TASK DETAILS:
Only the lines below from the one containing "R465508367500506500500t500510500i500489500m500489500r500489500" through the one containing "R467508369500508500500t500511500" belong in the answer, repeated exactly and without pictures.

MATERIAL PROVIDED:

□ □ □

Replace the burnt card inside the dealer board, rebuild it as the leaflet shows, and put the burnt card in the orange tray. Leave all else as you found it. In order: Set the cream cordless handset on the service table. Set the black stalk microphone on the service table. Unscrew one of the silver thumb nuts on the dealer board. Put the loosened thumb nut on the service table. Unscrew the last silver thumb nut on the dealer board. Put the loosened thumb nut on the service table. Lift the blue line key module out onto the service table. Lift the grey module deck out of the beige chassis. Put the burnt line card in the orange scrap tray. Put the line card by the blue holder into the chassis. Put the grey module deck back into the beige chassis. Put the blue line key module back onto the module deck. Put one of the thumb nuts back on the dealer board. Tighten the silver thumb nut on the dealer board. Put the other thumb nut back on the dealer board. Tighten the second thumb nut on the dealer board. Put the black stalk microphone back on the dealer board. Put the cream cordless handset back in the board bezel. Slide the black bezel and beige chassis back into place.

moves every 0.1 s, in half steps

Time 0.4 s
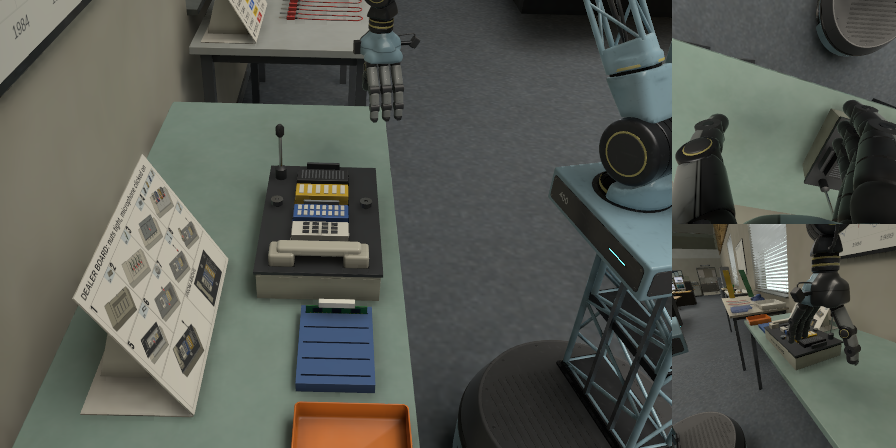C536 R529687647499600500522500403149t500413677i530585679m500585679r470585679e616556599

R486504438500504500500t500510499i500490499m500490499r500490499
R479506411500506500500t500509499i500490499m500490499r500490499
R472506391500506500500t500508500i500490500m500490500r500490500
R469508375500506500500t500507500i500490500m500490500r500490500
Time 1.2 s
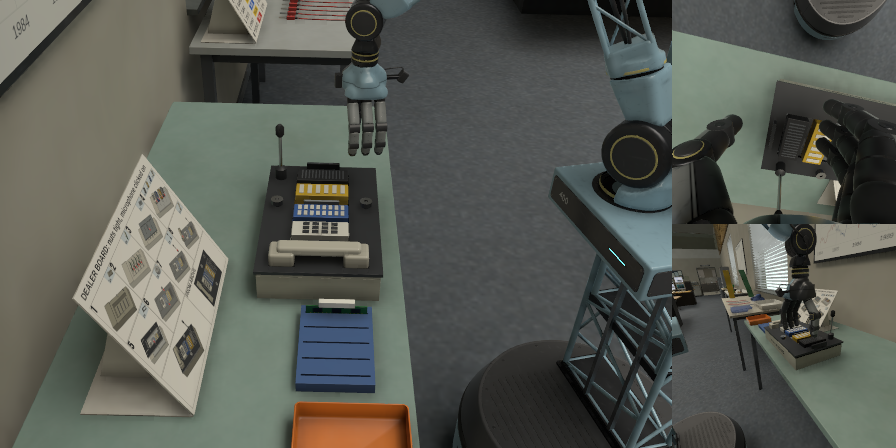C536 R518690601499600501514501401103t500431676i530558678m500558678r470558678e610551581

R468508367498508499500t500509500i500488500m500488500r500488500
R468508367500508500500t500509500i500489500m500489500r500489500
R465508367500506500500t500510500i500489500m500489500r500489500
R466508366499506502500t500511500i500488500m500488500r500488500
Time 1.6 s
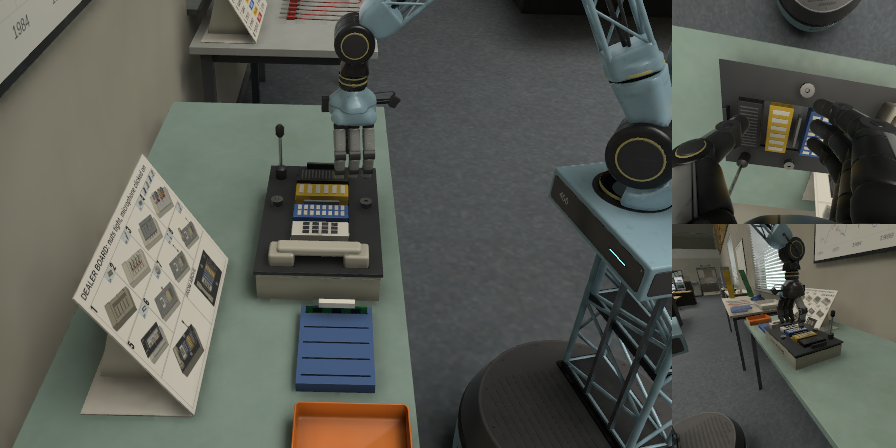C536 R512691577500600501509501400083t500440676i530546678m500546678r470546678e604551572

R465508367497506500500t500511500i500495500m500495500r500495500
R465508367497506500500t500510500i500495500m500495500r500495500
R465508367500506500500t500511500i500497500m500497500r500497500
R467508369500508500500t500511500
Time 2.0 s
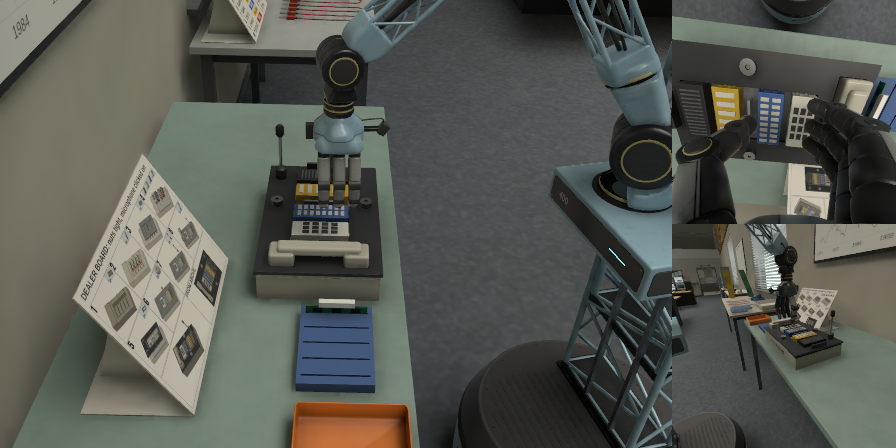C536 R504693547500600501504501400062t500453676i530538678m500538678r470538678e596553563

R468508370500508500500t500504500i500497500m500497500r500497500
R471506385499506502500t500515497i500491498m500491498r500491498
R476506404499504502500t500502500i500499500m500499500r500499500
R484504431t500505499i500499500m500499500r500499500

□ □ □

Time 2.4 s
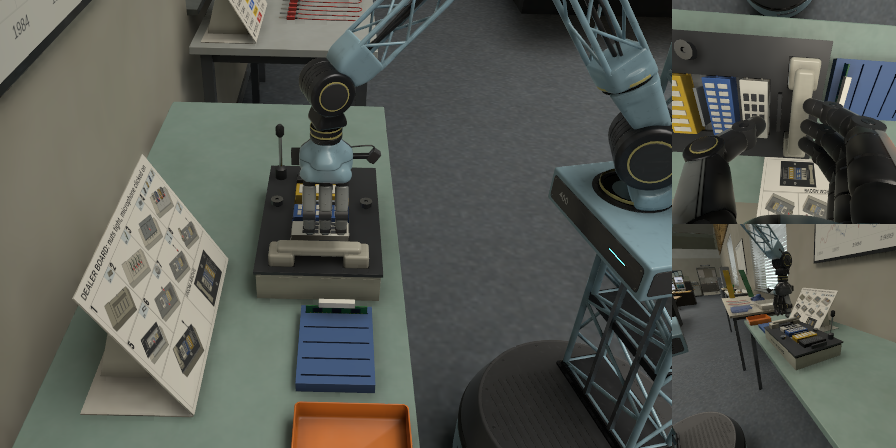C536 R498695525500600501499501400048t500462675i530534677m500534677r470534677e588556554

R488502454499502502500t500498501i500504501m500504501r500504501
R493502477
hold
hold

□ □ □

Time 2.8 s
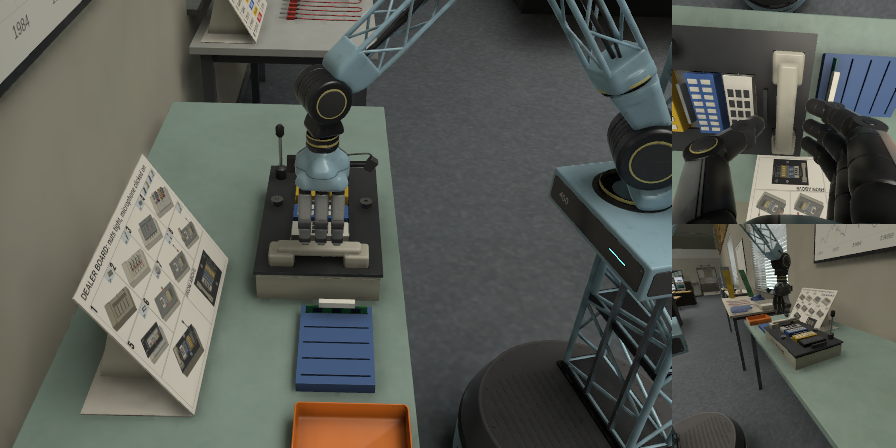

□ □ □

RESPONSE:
R465508367500506500500t500510500i500489500m500489500r500489500
R466508366499506502500t500511500i500488500m500488500r500488500
Time 1.6 s
C536 R512691577500600501509501400083t500440676i530546678m500546678r470546678e604551572

R465508367497506500500t500511500i500495500m500495500r500495500
R465508367497506500500t500510500i500495500m500495500r500495500
R465508367500506500500t500511500i500497500m500497500r500497500
R467508369500508500500t500511500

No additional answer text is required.